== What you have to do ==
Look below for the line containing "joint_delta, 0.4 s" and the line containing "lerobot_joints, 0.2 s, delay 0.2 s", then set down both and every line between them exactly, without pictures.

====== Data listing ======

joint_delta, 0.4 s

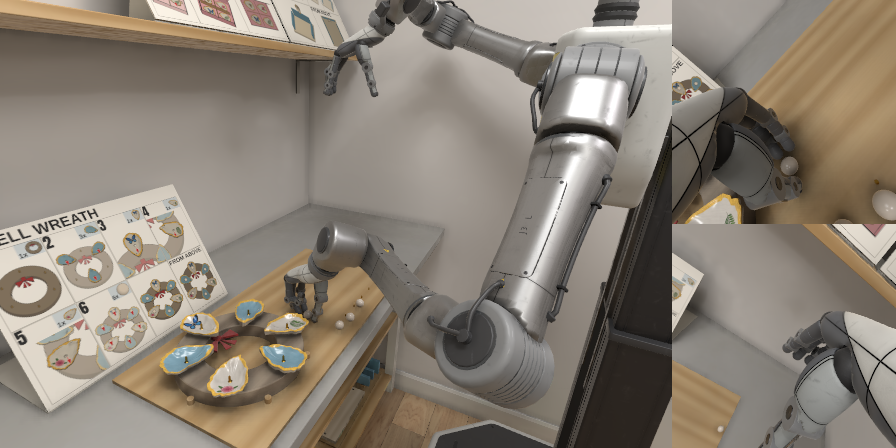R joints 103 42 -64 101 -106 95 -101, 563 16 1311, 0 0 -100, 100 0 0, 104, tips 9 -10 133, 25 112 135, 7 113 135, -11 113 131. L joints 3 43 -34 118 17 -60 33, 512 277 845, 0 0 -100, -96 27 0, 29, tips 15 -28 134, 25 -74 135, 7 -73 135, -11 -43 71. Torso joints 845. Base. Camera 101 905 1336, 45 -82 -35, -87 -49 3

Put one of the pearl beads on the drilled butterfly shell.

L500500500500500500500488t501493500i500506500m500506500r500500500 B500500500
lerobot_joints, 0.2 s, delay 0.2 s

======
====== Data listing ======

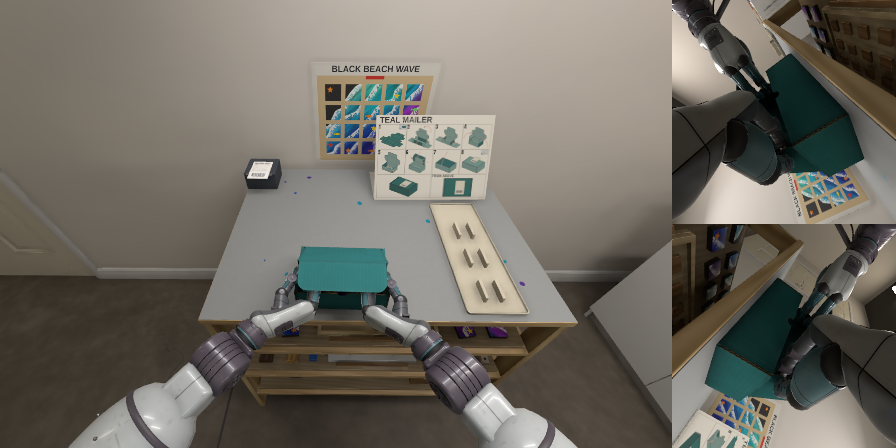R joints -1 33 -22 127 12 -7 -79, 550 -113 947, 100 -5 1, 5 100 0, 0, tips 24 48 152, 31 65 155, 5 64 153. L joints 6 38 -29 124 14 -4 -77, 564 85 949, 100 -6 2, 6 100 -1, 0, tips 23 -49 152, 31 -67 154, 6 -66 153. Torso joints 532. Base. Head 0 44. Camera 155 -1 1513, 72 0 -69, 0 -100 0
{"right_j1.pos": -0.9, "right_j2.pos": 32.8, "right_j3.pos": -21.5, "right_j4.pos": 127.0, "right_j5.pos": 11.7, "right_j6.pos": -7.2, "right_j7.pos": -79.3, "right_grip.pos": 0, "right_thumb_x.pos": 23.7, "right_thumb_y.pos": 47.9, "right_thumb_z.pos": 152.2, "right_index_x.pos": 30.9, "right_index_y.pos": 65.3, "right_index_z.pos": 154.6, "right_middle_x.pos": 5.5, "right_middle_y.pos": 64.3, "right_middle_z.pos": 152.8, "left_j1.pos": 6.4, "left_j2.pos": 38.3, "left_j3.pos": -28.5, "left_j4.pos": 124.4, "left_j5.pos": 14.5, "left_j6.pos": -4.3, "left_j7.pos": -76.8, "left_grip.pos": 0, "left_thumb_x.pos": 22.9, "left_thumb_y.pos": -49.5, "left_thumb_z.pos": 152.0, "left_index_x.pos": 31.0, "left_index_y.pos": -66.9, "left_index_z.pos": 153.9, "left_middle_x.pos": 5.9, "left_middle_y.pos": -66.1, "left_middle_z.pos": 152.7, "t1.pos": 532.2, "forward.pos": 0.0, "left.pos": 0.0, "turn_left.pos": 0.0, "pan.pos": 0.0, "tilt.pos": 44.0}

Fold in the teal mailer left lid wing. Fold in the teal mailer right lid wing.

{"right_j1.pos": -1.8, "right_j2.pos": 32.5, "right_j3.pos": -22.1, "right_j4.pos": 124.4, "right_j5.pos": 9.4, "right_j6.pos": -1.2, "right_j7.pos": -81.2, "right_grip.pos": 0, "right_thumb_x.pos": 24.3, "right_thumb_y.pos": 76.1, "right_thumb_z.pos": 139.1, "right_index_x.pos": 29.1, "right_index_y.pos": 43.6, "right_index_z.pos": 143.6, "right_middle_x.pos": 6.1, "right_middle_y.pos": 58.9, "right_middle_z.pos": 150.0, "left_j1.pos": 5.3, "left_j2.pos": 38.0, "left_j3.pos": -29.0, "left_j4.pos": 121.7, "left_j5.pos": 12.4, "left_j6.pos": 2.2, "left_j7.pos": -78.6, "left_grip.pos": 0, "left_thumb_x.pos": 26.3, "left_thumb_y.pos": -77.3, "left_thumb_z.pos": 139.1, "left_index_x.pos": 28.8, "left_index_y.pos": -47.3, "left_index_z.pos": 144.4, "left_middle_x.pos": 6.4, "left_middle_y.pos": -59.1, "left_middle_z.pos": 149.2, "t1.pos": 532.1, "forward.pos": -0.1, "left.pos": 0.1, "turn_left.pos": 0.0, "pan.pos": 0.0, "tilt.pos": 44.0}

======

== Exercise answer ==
joint_delta, 0.4 s

R joints 103 42 -64 101 -106 95 -101, 563 16 1311, 0 0 -100, 100 0 0, 104, tips 9 -10 133, 25 112 135, 7 113 135, -11 113 131. L joints 3 43 -34 118 17 -60 33, 512 277 845, 0 0 -100, -96 27 0, 29, tips 15 -28 134, 25 -74 135, 7 -73 135, -11 -43 71. Torso joints 845. Base. Camera 101 905 1336, 45 -82 -35, -87 -49 3

Put one of the pearl beads on the drilled butterfly shell.

L500500500500500500500488t501493500i500506500m500506500r500500500 B500500500
lerobot_joints, 0.2 s, delay 0.2 s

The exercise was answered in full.